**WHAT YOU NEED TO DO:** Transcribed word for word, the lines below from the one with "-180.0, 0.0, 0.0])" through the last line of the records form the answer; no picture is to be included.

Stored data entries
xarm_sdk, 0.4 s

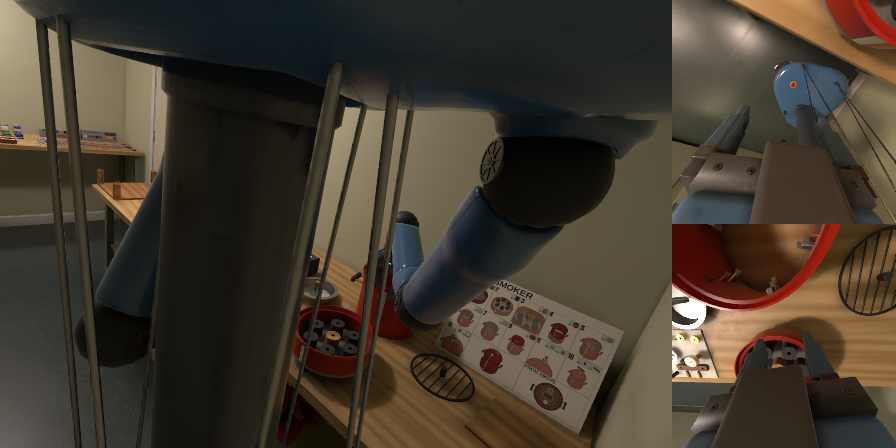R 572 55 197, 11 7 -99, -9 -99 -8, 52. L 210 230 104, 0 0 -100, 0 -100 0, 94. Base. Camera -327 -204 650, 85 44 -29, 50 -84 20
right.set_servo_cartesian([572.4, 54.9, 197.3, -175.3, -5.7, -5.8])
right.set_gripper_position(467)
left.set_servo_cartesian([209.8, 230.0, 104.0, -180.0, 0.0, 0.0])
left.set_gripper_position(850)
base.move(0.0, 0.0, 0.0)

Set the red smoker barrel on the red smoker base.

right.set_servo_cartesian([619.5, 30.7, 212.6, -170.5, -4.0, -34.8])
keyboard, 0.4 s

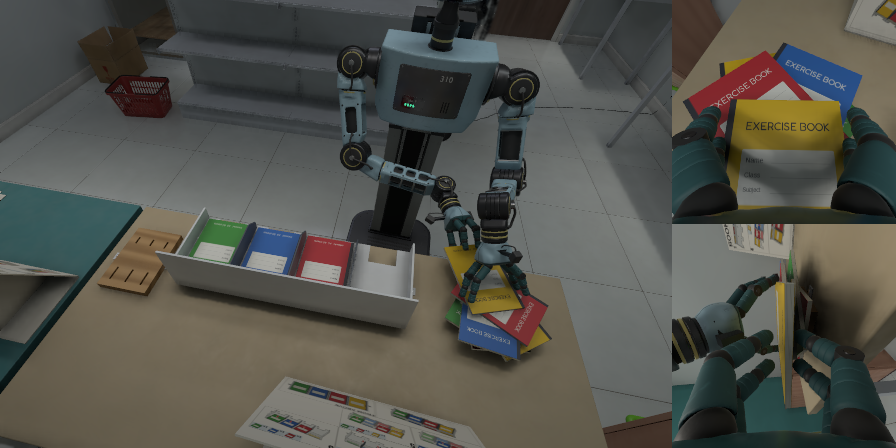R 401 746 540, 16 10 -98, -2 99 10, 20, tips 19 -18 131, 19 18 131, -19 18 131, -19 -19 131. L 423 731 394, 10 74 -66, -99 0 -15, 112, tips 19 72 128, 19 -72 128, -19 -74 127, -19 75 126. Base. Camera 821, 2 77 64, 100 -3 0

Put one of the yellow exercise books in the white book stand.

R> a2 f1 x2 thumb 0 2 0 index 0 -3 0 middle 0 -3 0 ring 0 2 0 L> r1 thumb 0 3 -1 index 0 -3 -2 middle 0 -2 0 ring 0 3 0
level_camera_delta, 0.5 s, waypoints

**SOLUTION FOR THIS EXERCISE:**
left.set_servo_cartesian([209.8, 230.0, 104.0, -180.0, 0.0, 0.0])
left.set_gripper_position(850)
base.move(0.0, 0.0, 0.0)

Set the red smoker barrel on the red smoker base.

right.set_servo_cartesian([619.5, 30.7, 212.6, -170.5, -4.0, -34.8])
keyboard, 0.4 s

R 401 746 540, 16 10 -98, -2 99 10, 20, tips 19 -18 131, 19 18 131, -19 18 131, -19 -19 131. L 423 731 394, 10 74 -66, -99 0 -15, 112, tips 19 72 128, 19 -72 128, -19 -74 127, -19 75 126. Base. Camera 821, 2 77 64, 100 -3 0

Put one of the yellow exercise books in the white book stand.

R> a2 f1 x2 thumb 0 2 0 index 0 -3 0 middle 0 -3 0 ring 0 2 0 L> r1 thumb 0 3 -1 index 0 -3 -2 middle 0 -2 0 ring 0 3 0
level_camera_delta, 0.5 s, waypoints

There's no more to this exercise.